Basically if you want to gather the color of a specific pixel in a different
image to the one you are drawing on (as above), or are creating a new image,
then the IM core functions have no direct link to the desired info.
For example if you try to create a label with the color of the built-in
"rose: " image pixel 12,26 (a bluish pixel), the direct approach
will fail!
convert rose: label:'%[pixel:u[0].p{12,26}]' -delete 0 label_fx_direct.gif
| |
|
Well obviously the rose image does not contain any black pixels! so the above
result was wrong.
The way to fix this is to extract the wanted information and save it into the
global IM meta-data. This is passed to all sub-routines in the library core,
including those for image creation.
convert rose: -set option:mylabel '%[pixel:u[0].p{12,26}]' \
label:'%[mylabel]' -delete 0 label_fx_indirect.gif
| |
|
This is not intuitive but we now get the correct result.
The special 'option: ' tag, tells IM to add the given setting to
the global 'ImageInfo ' structure, rather than the individual
images meta-data. The percent escape searches both structures for matches.
It is a bit like 'exif: ' tag to define the option as a special
digital photo EXIF meta-data.
For API's this situation can be avoided as you can read the required data
and then pass it directly to the required functions without needing to get IM
to store that information between operations.
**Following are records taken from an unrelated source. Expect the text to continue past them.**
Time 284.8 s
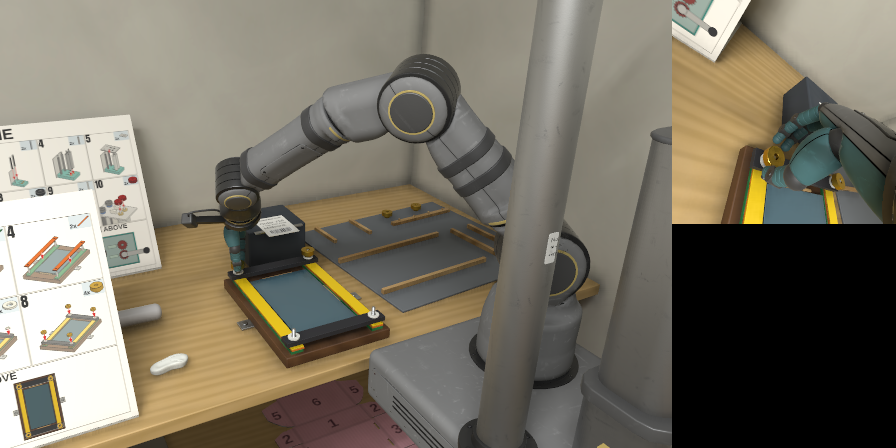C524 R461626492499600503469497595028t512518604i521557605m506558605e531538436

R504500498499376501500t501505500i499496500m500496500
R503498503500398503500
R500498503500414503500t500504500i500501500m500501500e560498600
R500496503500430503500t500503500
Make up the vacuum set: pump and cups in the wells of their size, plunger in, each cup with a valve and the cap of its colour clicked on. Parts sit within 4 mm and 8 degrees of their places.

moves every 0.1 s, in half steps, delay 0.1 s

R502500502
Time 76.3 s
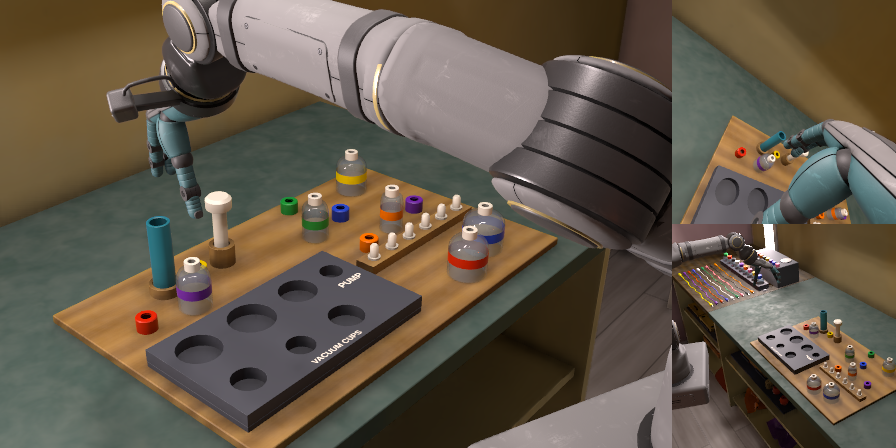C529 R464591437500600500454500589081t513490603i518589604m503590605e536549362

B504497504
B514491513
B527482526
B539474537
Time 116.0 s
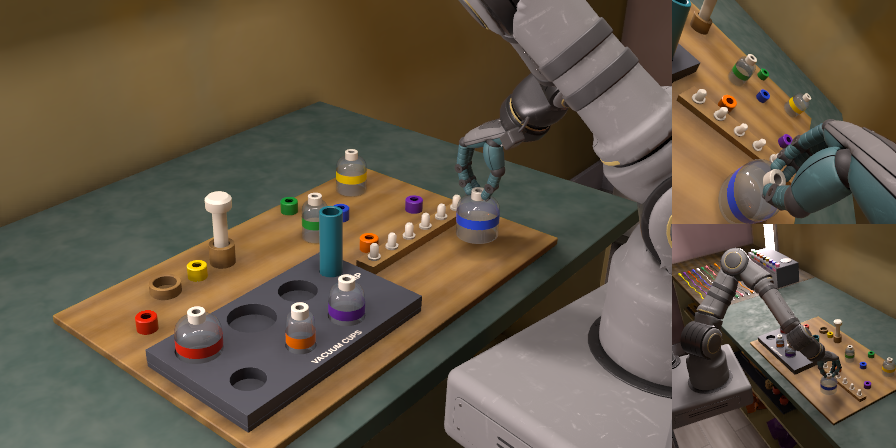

Evaluate and Function, Freeform Channel Modifiers
Because the FX Operator (see above) is so slow, the
"-evaluate " operator
was added to let you make simple image modifications more quickly.
Later a more complex "-function " operator was added in IM v6.4.8-8, to allow greater
flexibility in complex image adjustments.
These two operators, along with other Image Level
Adjustment Operators such as "-negate ", "-level ", will probably be most useful for minor tweaks to
grey-scale images, before you apply those images.
Especially in gray-scale images such as used for Image Masking and Background Removal,
Highlight and Shadow Overlays, and
the generation and fine-tuning of Displacement Maps.
Evaluate, Simple Math Operations
The "-evaluate "
operator is basically a fast, but very simple version of "-fx " operator (actually pre-dates its
addition to IM by just a cuple of months). However it is limited to
just one simple operation, using one user provided constant argument.
You can find out what functions have been built into evaluate using
This includes the typical mathematical functions 'add ',
'subtract ', 'multiply ', and 'divide '.
Unlike the -fx operator the
values are not normalised to a 0 to 1 range, but remain the real color values
of the image. As such subtracting a value of 50 in a Q8 IM (See Quality and Depth will result in a large
subtraction, but for a Q16 version of IM, it will only be a small hardly
noticeable change.
However if you add a '%' to the argument, that argument will represent a
percentage of the maximum color value (known as 'QuantumRange '
which is equal to ('2quality-1 '). This means
you can make your "-evaluate " arguments IM quality level independent, by the
appropriate use of percentages for the appropriate evaluate methods.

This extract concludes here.